The dispute over Western Sahara kept colonial self-determination on the African and UN agenda after the major independence wave of the 1960s. Spain administered the territory as Spanish Sahara, formed by Río de Oro and Saguia el-Hamra. In 1963, the UN placed the territory on its list of non-self-governing territories. As international pressure increased, Morocco and Mauritania claimed historical ties with the region, while Sahrawi militants founded the Polisario Front in 1973 and demanded independence.

The International Court of Justice, in a 1975 advisory opinion, concluded that the territory had not been terra nullius at the time of Spanish colonization, since it had been inhabited by socially and politically organized peoples. However, the Court also held that the ties presented by Morocco and Mauritania did not cancel the Sahrawi people’s right to self-determination. A few weeks later, the Green March organized by Hassan II and the Madrid Accords shifted administration to Morocco and Mauritania without settling sovereignty or holding the promised consultation of the Sahrawi people. The Polisario Front proclaimed the Sahrawi Arab Democratic Republic in 1976, and war continued until the 1991 cease-fire.

MINURSO, created by the Security Council in 1991, was supposed to monitor the cease-fire and organize a referendum. The dispute over who could vote blocked the consultation. Since then, Morocco has controlled most of the territory. The Polisario Front has maintained a presence linked to the Tindouf camps, and the UN has continued to treat Western Sahara as a non-self-governing territory. The SADR’s admission to the OAU led Morocco to leave the organization in 1984. Morocco’s return to the African Union in 2017 did not remove the dispute. Western Sahara remains a case in which self-determination, territorial integrity, international recognition, and effective control have not produced the same political result.

The OAU, Inherited Borders, and State-Building

The Organization of African Unity was created at Addis Ababa in 1963, when many newly independent governments feared both neocolonialism and fragmentation. The organization defended African unity, state sovereignty, the eradication of colonialism, and cooperation among governments. African leaders disagreed about the path to integration. Nkrumah and the Casablanca group favored a faster political union. Governments associated with the Monrovia group preferred gradual cooperation and firm preservation of national sovereignty.

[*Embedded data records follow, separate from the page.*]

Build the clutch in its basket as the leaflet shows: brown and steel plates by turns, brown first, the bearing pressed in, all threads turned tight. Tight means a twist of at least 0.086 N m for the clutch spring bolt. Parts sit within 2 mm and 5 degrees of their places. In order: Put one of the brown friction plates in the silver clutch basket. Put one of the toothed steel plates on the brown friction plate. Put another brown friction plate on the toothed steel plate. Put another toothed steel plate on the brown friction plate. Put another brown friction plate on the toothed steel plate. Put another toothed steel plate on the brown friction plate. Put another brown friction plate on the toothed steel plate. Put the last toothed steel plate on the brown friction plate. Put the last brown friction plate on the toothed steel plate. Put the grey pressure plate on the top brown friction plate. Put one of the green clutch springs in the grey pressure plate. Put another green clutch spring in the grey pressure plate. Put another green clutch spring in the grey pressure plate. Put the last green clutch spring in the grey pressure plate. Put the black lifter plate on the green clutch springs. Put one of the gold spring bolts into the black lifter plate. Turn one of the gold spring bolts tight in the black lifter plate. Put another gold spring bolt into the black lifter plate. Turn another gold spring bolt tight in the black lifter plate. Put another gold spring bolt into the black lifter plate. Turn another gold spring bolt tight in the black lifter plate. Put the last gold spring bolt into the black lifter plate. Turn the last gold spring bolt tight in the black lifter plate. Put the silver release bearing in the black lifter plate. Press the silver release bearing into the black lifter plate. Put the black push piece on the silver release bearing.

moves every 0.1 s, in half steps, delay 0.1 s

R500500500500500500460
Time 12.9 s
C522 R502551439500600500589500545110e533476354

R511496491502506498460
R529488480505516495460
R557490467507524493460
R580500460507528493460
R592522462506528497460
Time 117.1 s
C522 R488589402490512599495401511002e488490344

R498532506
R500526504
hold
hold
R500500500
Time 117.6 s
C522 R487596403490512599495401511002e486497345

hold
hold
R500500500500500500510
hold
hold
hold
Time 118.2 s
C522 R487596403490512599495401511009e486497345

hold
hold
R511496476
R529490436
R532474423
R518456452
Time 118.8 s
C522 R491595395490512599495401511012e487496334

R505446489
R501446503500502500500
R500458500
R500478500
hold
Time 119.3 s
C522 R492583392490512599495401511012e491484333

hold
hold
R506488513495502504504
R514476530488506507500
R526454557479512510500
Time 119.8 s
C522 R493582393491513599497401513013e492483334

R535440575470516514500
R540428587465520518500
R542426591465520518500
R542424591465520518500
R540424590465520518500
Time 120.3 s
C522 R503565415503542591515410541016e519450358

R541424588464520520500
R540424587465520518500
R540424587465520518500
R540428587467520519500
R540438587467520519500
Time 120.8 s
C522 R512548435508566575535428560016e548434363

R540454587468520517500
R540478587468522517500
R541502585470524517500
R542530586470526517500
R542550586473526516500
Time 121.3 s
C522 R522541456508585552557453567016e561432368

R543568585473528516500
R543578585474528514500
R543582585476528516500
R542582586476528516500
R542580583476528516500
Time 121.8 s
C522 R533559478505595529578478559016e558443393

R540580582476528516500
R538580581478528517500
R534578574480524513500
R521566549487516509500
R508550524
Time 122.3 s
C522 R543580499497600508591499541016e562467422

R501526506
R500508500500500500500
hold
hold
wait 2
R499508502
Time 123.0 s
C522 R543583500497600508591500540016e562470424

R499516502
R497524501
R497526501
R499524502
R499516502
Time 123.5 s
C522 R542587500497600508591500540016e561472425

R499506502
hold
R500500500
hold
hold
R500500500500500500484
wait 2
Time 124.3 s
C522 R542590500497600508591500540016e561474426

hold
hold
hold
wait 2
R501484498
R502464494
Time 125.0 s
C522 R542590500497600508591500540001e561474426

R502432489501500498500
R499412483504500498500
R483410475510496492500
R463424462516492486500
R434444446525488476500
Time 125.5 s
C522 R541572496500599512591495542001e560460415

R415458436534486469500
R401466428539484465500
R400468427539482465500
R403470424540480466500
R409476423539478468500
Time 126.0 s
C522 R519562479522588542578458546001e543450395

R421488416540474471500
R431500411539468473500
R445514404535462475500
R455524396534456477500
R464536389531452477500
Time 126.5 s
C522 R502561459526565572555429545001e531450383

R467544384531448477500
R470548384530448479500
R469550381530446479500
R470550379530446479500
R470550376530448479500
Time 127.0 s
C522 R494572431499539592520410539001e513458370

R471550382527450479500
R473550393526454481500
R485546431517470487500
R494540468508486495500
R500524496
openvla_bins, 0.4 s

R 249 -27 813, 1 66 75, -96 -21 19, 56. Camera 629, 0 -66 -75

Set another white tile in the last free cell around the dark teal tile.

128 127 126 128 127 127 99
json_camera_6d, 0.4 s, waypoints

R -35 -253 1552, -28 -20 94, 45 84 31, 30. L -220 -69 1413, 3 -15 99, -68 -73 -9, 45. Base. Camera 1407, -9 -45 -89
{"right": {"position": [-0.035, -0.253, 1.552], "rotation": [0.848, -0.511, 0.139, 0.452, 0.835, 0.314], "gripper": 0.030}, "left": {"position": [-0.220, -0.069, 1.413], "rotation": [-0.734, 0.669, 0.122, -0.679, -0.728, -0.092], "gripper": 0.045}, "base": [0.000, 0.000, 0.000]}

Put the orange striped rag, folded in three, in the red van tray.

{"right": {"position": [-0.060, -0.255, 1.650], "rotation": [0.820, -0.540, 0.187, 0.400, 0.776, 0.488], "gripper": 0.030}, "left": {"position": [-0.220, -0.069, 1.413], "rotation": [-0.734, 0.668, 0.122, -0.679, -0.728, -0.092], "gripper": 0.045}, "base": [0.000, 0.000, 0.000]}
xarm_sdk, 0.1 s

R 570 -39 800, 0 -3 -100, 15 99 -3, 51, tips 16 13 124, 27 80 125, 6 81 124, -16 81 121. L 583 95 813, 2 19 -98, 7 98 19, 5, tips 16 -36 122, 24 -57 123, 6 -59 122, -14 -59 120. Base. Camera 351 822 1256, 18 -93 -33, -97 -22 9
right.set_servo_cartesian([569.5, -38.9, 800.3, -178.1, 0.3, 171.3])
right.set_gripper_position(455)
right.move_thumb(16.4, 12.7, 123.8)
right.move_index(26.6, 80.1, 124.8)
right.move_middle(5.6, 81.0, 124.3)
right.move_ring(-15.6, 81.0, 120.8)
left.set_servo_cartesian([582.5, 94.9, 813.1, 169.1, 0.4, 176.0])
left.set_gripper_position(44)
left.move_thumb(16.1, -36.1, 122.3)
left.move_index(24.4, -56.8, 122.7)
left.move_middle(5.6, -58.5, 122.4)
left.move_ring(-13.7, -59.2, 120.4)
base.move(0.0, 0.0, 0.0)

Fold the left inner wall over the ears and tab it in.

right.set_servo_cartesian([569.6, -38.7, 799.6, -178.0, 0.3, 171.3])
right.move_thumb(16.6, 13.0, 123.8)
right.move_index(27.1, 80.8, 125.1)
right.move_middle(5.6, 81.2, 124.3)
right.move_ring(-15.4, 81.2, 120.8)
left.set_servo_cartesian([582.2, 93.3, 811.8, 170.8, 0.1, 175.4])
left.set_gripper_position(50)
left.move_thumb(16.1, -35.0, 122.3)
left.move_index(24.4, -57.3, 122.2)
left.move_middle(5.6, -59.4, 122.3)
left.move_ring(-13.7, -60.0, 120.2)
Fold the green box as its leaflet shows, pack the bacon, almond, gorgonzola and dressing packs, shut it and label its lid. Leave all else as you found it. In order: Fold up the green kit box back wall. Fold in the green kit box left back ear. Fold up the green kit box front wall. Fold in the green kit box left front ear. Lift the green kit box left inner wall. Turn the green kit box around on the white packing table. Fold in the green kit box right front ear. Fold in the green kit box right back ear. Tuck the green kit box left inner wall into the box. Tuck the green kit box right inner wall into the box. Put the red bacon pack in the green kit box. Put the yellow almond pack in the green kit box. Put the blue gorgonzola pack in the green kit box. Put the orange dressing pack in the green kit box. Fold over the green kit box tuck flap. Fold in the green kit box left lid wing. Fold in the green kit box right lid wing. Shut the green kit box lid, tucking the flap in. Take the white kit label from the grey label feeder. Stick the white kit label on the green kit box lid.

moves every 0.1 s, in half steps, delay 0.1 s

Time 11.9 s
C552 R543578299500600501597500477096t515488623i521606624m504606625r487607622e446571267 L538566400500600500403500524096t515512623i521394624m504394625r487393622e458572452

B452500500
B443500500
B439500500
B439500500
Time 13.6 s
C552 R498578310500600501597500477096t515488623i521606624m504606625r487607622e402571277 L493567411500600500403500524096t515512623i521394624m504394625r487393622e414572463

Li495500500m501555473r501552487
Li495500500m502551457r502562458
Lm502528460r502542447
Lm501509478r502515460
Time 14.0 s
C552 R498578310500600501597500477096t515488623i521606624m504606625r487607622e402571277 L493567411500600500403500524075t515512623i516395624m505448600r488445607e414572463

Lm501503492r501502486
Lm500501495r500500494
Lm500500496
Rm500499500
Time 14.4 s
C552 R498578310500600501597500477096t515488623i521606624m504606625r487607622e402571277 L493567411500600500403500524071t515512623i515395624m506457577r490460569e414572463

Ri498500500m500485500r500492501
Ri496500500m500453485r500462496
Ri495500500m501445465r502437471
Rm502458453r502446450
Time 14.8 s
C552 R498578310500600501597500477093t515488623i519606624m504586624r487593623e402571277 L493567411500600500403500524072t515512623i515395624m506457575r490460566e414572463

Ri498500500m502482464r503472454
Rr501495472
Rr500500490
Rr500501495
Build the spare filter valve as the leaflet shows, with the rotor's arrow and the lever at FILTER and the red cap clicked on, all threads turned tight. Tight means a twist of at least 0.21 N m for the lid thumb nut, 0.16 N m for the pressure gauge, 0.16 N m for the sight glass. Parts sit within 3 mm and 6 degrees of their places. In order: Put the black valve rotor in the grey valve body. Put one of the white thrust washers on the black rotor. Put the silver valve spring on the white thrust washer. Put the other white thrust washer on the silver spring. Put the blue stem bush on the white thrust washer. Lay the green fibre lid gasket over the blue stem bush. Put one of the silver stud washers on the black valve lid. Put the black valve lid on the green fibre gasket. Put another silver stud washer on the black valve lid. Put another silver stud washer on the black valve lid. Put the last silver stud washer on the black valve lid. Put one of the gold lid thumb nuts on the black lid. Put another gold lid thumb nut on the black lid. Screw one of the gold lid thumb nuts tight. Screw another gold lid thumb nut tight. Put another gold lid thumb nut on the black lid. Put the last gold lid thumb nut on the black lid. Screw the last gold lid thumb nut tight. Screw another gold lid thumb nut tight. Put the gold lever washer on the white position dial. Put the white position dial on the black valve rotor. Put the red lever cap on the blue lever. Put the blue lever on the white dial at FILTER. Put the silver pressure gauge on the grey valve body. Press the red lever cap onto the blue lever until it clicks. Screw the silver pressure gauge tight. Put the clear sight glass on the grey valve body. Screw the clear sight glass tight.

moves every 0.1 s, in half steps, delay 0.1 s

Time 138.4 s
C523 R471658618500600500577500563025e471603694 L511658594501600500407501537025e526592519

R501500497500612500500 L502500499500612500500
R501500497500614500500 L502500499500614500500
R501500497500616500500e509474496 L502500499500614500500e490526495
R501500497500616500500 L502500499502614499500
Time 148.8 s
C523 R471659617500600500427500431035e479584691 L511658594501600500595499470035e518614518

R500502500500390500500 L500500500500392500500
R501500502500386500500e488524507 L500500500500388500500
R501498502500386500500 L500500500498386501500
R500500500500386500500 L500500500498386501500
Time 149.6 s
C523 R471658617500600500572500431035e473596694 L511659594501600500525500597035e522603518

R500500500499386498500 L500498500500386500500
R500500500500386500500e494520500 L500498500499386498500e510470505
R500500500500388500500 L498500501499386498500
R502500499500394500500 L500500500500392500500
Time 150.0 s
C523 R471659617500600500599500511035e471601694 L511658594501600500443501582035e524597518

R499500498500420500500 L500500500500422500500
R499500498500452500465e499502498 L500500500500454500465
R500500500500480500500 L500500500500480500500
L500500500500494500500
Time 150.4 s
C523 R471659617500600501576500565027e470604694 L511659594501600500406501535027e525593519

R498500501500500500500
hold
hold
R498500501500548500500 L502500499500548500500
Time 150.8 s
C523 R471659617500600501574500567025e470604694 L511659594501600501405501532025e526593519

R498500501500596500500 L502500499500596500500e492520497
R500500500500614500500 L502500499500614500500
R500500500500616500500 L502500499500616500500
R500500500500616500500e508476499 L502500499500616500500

The decision to respect inherited colonial borders had mixed effects. It reduced the danger that each independence would open generalized territorial disputes, since almost every African border could have been challenged through older political histories. At the same time, it kept together groups with distinct trajectories and separated communities linked by trade, religion, and kinship. State-building in turn required the transformation of colonial apparatuses designed for extraction and control into institutions capable of delivering services, administering citizenship, and negotiating national belonging.

Neocolonialism made that task harder. Former metropoles and foreign companies continued to influence currencies, exports, and investment. International banks, military allies, and local power networks conditioned loans, training, and access to markets. Formal independence gave new governments seats at the UN and symbols of sovereignty inside economies still dependent on monoculture exports, mining, external aid, and prices set outside the continent. African decolonization was a historic victory and a difficult beginning. It destroyed the legal foundation of European empires in Africa and left new states with the problem of turning international sovereignty into economic autonomy, political stability, and social inclusion.